Extending the ALD


For basic extension, add a conditional statement to helpers.create_and_launch_job, i.e.:

if args["job_system"] == "slurm":

    # Do what is currently implemented

elif args["job_system"] == "your_new_scheduler_name":

    # Use current implementation as template and modify for your scheduler

else:

    print "ERROR: Unrecognized scheduler: ", args["job_system"]
    exit()

and make similar edits to helpers.wait_for_job and helpers.wait_for_jobs. Search for “srun” in *.py files to check for compatibility with your system. When running, set HPC_SYSTEM=your_new_scheduler_name

To add support for cluster-based active learning, additional utilities/new*sh files will need to be added and properly selected for in cluster.py

Adding a new labeling method

To add a new labeling method, edit the following scripts:

  • main.py

  • qm_driver.py

  • verify_config.py

Additionally, create a new Python script to be read by qm_driver.py to perform the relabeling. Follow the same code structure as existing *_driver.py scripts e.g. vasp_driver.py. Update verify_config.py and main.py so that your new driver’s required variables are defined, briefly explained, and assigned default values.
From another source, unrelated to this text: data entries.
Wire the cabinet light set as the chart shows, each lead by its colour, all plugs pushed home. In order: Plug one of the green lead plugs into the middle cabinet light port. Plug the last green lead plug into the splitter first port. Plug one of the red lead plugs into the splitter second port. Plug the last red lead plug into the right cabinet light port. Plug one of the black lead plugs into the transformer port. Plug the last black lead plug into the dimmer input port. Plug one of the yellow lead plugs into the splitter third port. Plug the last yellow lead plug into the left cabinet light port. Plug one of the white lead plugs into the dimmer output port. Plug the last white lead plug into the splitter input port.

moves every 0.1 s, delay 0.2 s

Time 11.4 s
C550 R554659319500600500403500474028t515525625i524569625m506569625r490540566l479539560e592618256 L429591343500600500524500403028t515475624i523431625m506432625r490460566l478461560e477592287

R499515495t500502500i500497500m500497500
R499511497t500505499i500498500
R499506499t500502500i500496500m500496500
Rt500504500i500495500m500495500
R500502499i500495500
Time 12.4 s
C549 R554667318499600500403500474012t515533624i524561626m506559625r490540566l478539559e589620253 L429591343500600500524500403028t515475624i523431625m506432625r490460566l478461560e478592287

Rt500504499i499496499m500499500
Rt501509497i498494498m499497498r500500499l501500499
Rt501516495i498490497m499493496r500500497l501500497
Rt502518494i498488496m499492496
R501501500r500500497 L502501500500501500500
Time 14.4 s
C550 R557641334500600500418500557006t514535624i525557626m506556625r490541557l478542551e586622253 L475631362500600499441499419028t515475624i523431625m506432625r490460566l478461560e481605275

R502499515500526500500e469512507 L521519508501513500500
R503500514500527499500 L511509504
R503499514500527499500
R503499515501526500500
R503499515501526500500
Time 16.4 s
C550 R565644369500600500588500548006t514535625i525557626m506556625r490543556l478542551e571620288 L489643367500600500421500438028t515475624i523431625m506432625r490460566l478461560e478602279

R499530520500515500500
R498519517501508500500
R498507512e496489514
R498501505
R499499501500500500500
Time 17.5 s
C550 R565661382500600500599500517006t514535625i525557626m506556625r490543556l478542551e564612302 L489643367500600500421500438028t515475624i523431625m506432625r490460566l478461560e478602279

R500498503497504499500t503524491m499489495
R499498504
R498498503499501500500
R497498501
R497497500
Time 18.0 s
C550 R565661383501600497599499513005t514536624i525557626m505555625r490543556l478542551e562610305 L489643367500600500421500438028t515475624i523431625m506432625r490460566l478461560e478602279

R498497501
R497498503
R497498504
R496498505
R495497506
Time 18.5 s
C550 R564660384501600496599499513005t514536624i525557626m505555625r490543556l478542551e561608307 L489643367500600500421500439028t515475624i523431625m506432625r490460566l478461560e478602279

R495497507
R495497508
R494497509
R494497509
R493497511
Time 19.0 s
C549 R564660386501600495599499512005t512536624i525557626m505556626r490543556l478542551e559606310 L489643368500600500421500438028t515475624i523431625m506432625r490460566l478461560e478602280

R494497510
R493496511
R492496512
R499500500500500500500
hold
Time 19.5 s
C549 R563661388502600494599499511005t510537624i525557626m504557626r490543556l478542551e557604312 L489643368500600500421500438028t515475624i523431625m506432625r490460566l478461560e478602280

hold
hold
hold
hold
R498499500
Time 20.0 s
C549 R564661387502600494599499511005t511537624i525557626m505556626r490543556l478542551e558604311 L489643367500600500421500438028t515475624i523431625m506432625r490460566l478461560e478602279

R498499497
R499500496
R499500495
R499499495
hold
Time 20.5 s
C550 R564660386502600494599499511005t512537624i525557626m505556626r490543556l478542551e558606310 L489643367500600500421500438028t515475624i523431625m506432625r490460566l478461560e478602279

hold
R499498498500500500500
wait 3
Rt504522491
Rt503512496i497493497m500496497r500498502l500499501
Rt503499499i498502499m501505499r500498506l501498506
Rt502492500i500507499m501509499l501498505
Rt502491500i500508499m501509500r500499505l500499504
To commit the changes, you must provide a minimum working example using your labeling method and a successful run through the current example list for acceptance.

Adding a new MD method

To add a new MD method, edit the following scripts:

  • main.py

  • run_md.py

  • verify_config.py

Create a new Python script to be read by run_md.py to perform the MD. Follow the same code structure as other *_run_md.py scripts. Update verify_config.py and main.py so that all required variables for your new driver are defined, briefly explained, and assigned default values.

To commit the changes, provide a minimum working example using your MD method and ensure it passes the current example list.